For the optical systems whose mediums of entry and exit are identical, the focal distances become equal in absolute value. It is the very traditional case of a lens plunged in the air for which $H' F'=-HF=f'=-f$ .

One easily includes/understands this property starting from an other possible definition of the focal distances, starting from the Vergence $V$ of a system. If one calls $n$ and $n'$ the indices of entry and exit of the system:

$f'= \ frac {} {V}$ and $f=- \ frac {N} {V}$

For the systems plunged in the air (for example in photography) one thus finds also the following property: the focal distance image is the reverse of vergency:

$f'=-f= \ frac {1} {V}$

The concept of convergence and divergence is some also clarified: one will call converge an optical system whose focal distance image is positive and divergent a system whose focal distance image is negative. A convergent lens has a positive focal distance and a divergent lens a negative focal distance. In photography, the objectives are convergent systems as well as the caps of approach. The lapping machines of focal distance which one intercalates between the objective and film or (the sensor) are afocaux systems.

Calculation and measurement

It is always possible to calculate the focal distances starting from the geometrical data and of the indices of a system (curve, Index of refraction) since they are connected to the Vergence. Nevertheless when these data have suddenly missed an experimental measurement is possible.

Experimental measurements, for the mean systems the such thin lenses, generally rest on the determination of the positions of the hearths object and image. It is pointed out that the hearth image is the point towards which converge after the system of the rays which are parallel to the optical axis before the system. Contrary, rays passing by the hearth object arise parallel with the optical axis. The rays do not pass necessarily physically by the hearth, it can act of their prolongation.

One can have the illustration in some simple cases of it:

optical Lens;
Mirror curve.

One can also measure it in several ways in experiments:

By measuring it directly between the lens and the clear image of a sufficiently remote object to be regarded as ad infinitum (sun, stars or landscape at the horizon).
With the method known as of Silbermann: when the lens is placed in such way that the image on a screen (real image) with the same size as the object then the distance between the image and the object is worth four times the focal distance.
By the method of Autocollimation (for the convergent lenses only): after having joined a plane mirror with a lens, it is enough to seek the position of the lens for which object and image are superimposed perfectly. The distance between the object and the lens is then the focal distance from this lens.

Photography

Significant surface (the film in the case of the silver Photography, the sensor in the case of the Numeric photography) is in the plan of convergence of the rays resulting from the object to be photographed (see the articles Mise at the point and Depth of field ). In the case of an object “ad infinitum” (i.e., to fix the ideas, located at more than one score of meters, with an apparatus 24x36 and a current optics), significant surface is in the focal plan; its distance with the principal plan H' image of the objective is then the focal distance. See also the article Not nodal .

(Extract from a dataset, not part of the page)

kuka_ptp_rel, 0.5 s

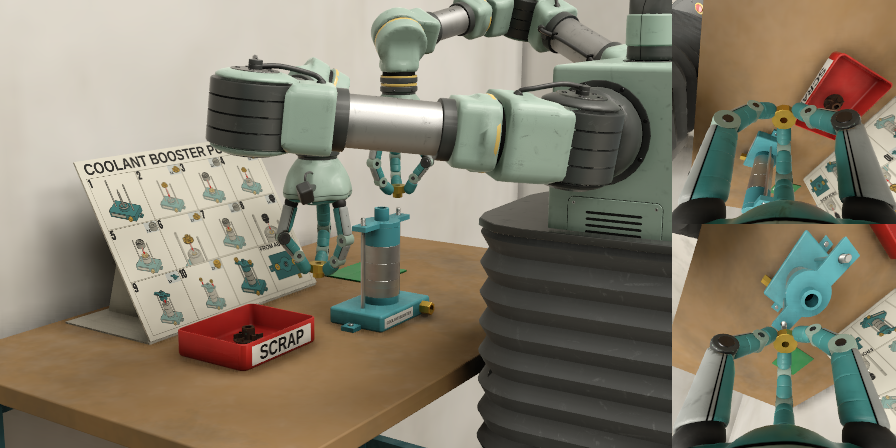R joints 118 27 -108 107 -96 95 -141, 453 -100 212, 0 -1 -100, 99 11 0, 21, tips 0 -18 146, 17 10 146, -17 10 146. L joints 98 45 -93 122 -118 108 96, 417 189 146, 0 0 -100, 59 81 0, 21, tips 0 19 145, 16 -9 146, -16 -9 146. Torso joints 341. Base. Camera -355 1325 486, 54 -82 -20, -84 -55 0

A variation of the focal distance induced two concrete effects on the image seen through the objective:

“Growth of the object”

With the traditional format 24×36, for example, the focal distance known as " normale" , natural or average is approximately of 43 mm (it is the diagonal of the image 24×36 mm): with this focal distance, it is of use to say that the image is perceived through the objective according to the same field angle as the human vision.

- The vision is a system with variable mental focusing: angle of attention (reading, examination of a detail) on 1°; angle of observation on 60°; angle of perception on 180°.

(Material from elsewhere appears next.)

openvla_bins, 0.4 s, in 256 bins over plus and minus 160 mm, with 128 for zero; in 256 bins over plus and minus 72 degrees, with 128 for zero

Actually this assertion must be moderate on several plans. Indeed the human vision does not proceed in the same way only the recording of an image behind an objective of focal distance fixes given: the eye has a field of view of great clearness or angle of attention (reading, examination of a detail) about 1 to 5 degrees, i.e. the field which a long focal distance of approximately 500 mm would record. Beyond these 5 degrees, the eye perceives the fine details less better. The eye sweeps the field without stop, the visual impression thus results from the permanent comparison of various fields to which the eye turns. Nevertheless, one speaks about angle of observation, which covers approximately 60° in the horizontal plane. It is this angle which is used as reference for the focal distance " normale" for the format considered. In addition, the eye has a sensitivity to the movements and the light which reaches almost the 180°, that describes the angle of " perception".

Another important point it is the way in which the sights are regulated. For example it is current that the sights of the reflex cameras 24×36 are regulated so that the focal distance of 35 mm gives a optical Grossissement identical so that the naked eye would see; the 50 mm is thus affected, through the sight of these apparatuses, of a factor of enlargement of 50/35 = 1,4.

In the apparatuses not rangefinder reflex camera, according to the model, the sight can be built or regulated with various values of enlargement between 0,5 and 1,25 (with a front lens); thanks to framework-reference marks in the sight, which is seen in the sight is connected with what the objectives of various focal distances will record on the surface of 24×36 Misters.

It is clear that the sights taken with the very great angles or the very long focal distances have something of “non-naturel”, it is thus legitimate to seek to place between the two a normal or natural focal distance. The concept of “normal focal distance” covering an angle of 53° (diagonal = focal), without excluding completely from the reasons of physiological optics, perhaps undoubtedly must more with the history of the photographic technique. One can indeed evoke the historical weight of optics of the triplet type and tessar which covers, precisely, this angle with a good quality of images for an obstruction and reduced prices, formulas optical which dominated the market during almost a century.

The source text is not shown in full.